金属とも陶器ともつかぬ質感の、いわゆる人形とでもいうべきもの。その四肢は、いずれも差異はあれど凶器になっている。
明らかに、自然に発生した生物ではない。
アドラーは拳を握りしめる。
タルトゥーラは自らの爪を武器とする。ここに、青年が使える得物などは無かった。
それでも彼は不敵に笑うと、軽やかに跳躍する。
その後ろを、カプリコは無言で追った。
◇
アドラーのすぐ脇を砲弾が掠める。
火砲。
硬く、重い弾丸を高速で射出する兵器。
魔法とは異なり、取り回しも悪く見えるが、威力はバカにならない。
「だが、使い手が木偶ではな」
砲口から射線を読み切ると、青年は舞うように間合いを詰め、炎を纏わせた掌をナハテの顔面に打ち付ける。

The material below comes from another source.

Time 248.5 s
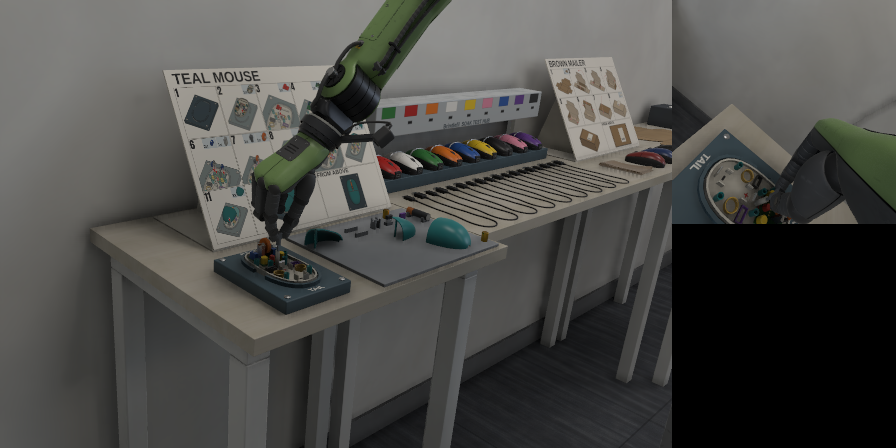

その頭部が見る間に溶け、そのまま肩口にかけてねじ切られた。
「カプリコ、火砲持ちを優先しろ。他は従魔どもで抑えられる」
「はい」
指示を受けたカプリコも、敵陣を縫うように駆け、砲を持つナハテの頭を刈り取っていく。
火力はともかくとして、一体一体の能力はそこまで高くない。
次々と敵の急所を貫きながら、アドラーは周囲をさっと見渡す。
局所的には優勢。
だが、荒野を埋め尽くさんばかりの敵は、限りがないとも思えた。
これが続けば、流石に押し切られるところだったが……。
「……時間か」
潮が引くように、ナハテの群れが後退し始める。
この敵は、優勢、劣勢に関わらず、一定時間で退いていく。
退却だけではない。攻め寄せて来る時間さえ、一定であった。
追うべきか、と僅かに青年は思案する。
足元で、ナハテの骸が急速に朽ちていく。
「……バルナー殿のところへ戻るぞ」
「はい」
戦線を指揮する氏族の名を告げ、アドラーは踵を返した。